Thursday, January 30, 2025

Broderick Fox | Love, Death, & Cars / 1999

BEST FRIENDS

by Douglas Messerli

 

Broderick Fox (screenwriter and director) Love, Death, & Cars / 1999

 

This short film begins with Max (John Fairlie) and Haley (Michelle Beauchamp) arriving late to Max’s friend Kyle’s (Larry Sullivan) book reading in Los Angeles.
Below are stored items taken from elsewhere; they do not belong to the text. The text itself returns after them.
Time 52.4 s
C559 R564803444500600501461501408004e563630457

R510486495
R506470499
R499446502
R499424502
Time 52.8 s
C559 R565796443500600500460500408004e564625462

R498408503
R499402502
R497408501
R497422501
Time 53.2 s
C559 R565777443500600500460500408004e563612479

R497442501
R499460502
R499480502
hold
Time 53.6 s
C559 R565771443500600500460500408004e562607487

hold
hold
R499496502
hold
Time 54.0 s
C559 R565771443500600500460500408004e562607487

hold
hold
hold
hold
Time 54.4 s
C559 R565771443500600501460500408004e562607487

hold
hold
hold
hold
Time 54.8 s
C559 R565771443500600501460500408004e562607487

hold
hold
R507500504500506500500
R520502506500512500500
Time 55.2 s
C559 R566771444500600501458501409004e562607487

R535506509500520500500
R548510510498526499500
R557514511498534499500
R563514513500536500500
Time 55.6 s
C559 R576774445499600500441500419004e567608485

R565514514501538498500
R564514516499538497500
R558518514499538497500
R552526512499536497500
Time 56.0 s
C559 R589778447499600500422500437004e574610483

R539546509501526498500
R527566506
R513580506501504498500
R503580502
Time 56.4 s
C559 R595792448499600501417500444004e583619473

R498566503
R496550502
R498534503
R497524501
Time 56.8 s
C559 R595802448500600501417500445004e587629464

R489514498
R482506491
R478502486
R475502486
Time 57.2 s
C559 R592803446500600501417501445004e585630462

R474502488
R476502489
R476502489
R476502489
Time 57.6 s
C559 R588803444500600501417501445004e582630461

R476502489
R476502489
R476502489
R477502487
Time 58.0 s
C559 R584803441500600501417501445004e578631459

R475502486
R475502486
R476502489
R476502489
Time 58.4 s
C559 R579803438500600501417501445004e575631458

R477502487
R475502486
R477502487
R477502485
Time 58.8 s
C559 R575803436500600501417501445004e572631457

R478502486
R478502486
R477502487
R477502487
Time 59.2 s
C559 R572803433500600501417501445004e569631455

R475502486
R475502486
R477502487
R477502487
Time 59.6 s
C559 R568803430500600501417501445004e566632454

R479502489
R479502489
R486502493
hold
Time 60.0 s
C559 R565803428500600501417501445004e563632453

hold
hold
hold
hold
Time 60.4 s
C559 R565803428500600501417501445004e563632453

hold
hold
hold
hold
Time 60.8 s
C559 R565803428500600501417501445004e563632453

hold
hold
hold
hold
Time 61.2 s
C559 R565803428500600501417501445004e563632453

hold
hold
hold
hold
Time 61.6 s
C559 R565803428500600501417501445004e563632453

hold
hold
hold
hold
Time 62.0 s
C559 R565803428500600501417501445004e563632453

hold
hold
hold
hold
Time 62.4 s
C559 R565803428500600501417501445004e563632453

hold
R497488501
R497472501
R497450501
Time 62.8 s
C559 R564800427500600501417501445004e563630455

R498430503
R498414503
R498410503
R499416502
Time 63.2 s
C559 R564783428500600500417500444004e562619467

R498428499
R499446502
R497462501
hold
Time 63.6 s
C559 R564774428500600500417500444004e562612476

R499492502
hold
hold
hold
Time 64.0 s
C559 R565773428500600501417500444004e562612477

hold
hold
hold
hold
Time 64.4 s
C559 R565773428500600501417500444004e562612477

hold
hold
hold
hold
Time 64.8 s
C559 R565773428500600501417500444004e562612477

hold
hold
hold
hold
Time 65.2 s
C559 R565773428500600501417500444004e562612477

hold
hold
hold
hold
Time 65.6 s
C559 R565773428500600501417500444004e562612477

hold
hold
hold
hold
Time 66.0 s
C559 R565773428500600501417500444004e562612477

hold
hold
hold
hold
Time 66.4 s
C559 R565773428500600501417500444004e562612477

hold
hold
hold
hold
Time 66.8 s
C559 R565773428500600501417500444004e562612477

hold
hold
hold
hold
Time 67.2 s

Indeed, he’s already finished, promising to read only one more short work, not really a poem or a story, but a kind of brief memory of his and a friend’s trip to the Grand Canyon, a journey never completed, but during which he discovered what love was.


       Kyle is delighted to see Max, who introduces him to Haley, who Kyle discovers—evidently for the first time—is Max’s companion. A dark tension immediately is expressed about their relationship, with Max, evidently surprised by the short work, telling Kyle to leave his life out of his writing, Kyle arguing that it was also his life.

       What we already suspect, with the help of quick images of flashbacks of the two beautiful boys, the hot golden sun, and Max’s red Cadillac Le Mans is that on that Grand Canyon trip, as they later describe it, is that Max kissed Kyle: “we screwed around and everything’s been screwed up since.”

       We immediately grasp that Kyle, who moved off to New York, is gay, and Max, despite his loving relationship with Haley, is now a medical doctor, still having difficulties regarding his gay and bisexual feelings.

        What this reunion accomplishes by the bringing of the two back together, is that Haley, incognizant of their previous relationship, invites Kyle to stay with them. Quickly, however, she figures out what his bothering her lover and insists that he take up Kyle’s suggestion to make the trip they never accomplished to the Grand Canyon.

        Kyle evidently has an interview regarding his new book on a local TV station, and Max, now a photographer, is opening a new show. But in the midst of the opening, Max gets a call: Kyle has passed out on the air. He rushes to the hospital to find Kyle basically all right; yet he tells him his previous cancer has returned and he doesn’t have long to live, the reason evidently for his return to Los Angeles and his visit to Max.


        The trip to the Grand Canyon, obviously, must be repeated if the two are to sort out their emotional and sexual problems. But Max is still terrified that he might lose Haley in the process.

         What Broderick Fox’s well-directed short makes clear is that Max has indeed loved Kyle from their high school days, comparing every woman he meets with his friend. Yet when he met Haley he felt truly comfortable with her and in love, a sign I might suggest of his true bisexuality, but a situation not fully explored—if often assumed—in those earlier days of LGBTQ cinema. When he finally admits his love, but demands of Kyle to tell him what he wants of him, the solution suddenly appears to be quite simple. Kyle simply wants his continued friendship. They once again turn away from their destination both returning to the doctors in their lives, having finally been able to lay their fears to rest. They can remain best friends without sexuality being the central issue. And Max, perhaps, can finally recognize and admit to Haley his bisexuality and his love for her.

        I find this film one of the most honest portrayals of bisexuality I’ve seen. Too bad, however, that the gay boy has to once more get sick, with death on the horizon. Couldn’t they have come to terms with these issues without killing off another queer?

 

Los Angeles, August 29, 2022

Reprinted from World Cinema Review (August 2022).